Chow widens lead over Ford in poll
Political expert likes her chances, but won’t say if he’ll run her campaign
As polling shows more Torontonians than ever favouring Olivia Chow over Rob Ford for mayor, a high-profile politico is being cagey about whether he has been approached to run Chow’s rumoured 2014 mayoral campaign.
“I never think it’s appropriate for the campaign manager, or any campaign manager, to announce before the candidate does,” said John Laschinger, who guided David Miller to mayoral victory but failed in 2010 with Joe Pantalone.
“I’m just watching what unfolds. I suspect I’ll be involved at some point, when there’s an election, but there’s too many unknowns right now.”
In a Forum Research poll of 1,045 Torontonians conducted Tuesday, 60 per cent favoured the undeclared NDP MP Chow.
That compares to just 33 per cent for the sitting mayor and 7 per cent who don’t know who they’d vote for in a hypothetical head-to-head mayoral matchup. The gap appears to be widening. A late January Forum poll had Chow at 52 per cent and Ford at 40 per cent.
Last October, it was Chow 49 per cent vs. Ford 34 per cent, and last June it was Chow 58 per cent vs. Ford 34 per cent.
The margin of error of the new poll is plus or minus 5 per cent 19 times out of 20.
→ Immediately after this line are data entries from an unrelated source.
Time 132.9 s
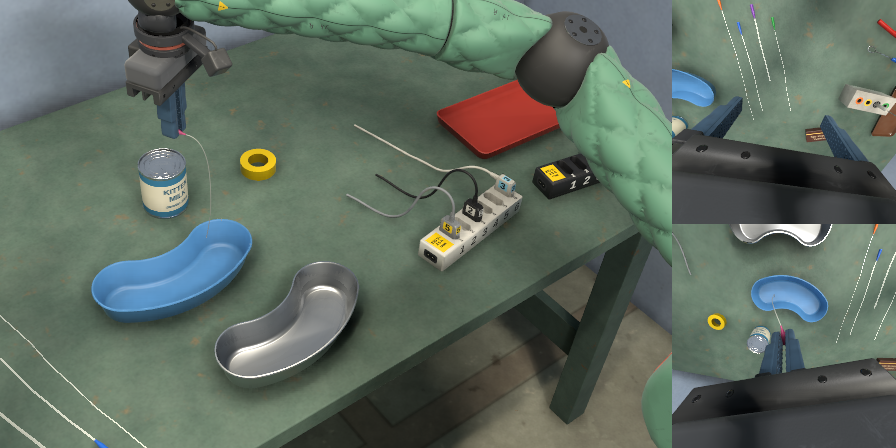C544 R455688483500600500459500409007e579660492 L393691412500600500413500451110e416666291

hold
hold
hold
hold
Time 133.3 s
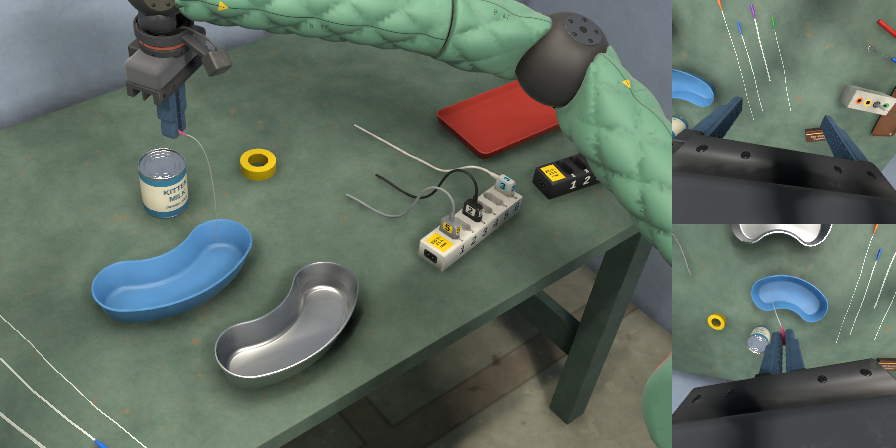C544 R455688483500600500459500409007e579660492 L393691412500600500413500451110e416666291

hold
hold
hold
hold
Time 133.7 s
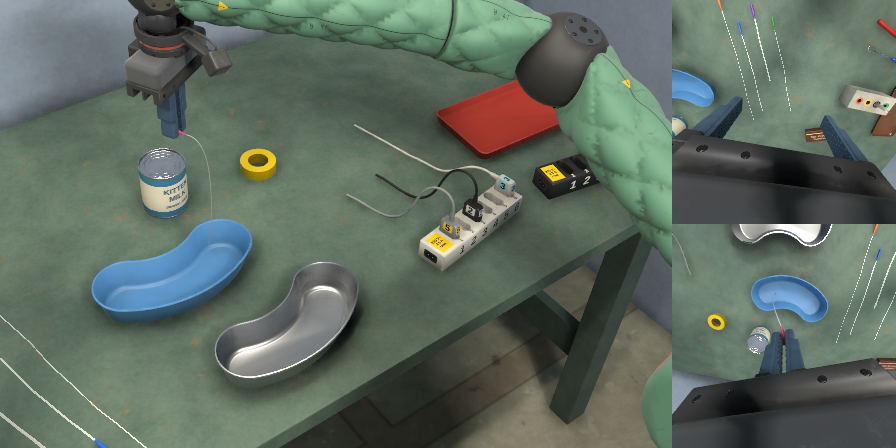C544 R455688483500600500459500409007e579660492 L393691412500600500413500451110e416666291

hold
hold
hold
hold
In the head-to-head comparison, Chow’s support was highest in Toronto-East York (74 per cent) and lowest in Scarborough (45 per cent).
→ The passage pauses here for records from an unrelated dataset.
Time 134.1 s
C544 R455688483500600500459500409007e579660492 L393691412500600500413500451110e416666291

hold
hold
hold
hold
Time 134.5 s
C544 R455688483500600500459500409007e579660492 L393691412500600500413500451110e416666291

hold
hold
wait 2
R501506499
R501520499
Ford had 47 per cent support in Scarborough but a measly 18 per cent in Toronto-East York.
(Margins of error are higher when results are broken down by region.)
In a hypothetical four-way mayoral contest held now, Chow would win with 43 per cent support compared with 32 per cent for Ford, 13 per cent for Councillor Adam Vaughan and 7 per cent for transit advocate Sarah Thomson, the poll found.
Another combination tested had Chow winning with 47 per cent to Ford’s 32 per cent, Councillor Shelley Carroll’s 8 per cent and Thomson’s 6 per cent.
Perhaps surprisingly, when Forum asked Torontonians how they would vote in a Ford-Thomson contest — not long after Thomson accused Ford of grabbing her buttock during a party photo-op — Thomson was within striking distance, at 36 per cent compared with Ford’s 41 per cent. Chow, who has held many Toronto media events as her party’s transit and infrastructure critic, recently admitted she is “considering” running for mayor of Toronto. Laschinger, a veteran who has run campaigns for politicians on the left and the right, is rumoured to have been approached by those close to Chow. “I think she’s got a lot of strong qualities,” he said, again refusing to confirm or deny any such approaches. “She’s proved that she knows how to work with people, which is a weakness of the current incumbent. I think she would bring a touch of class and dignity to the office. “I think she’d be, according to the polls, a reasonably solid candidate.”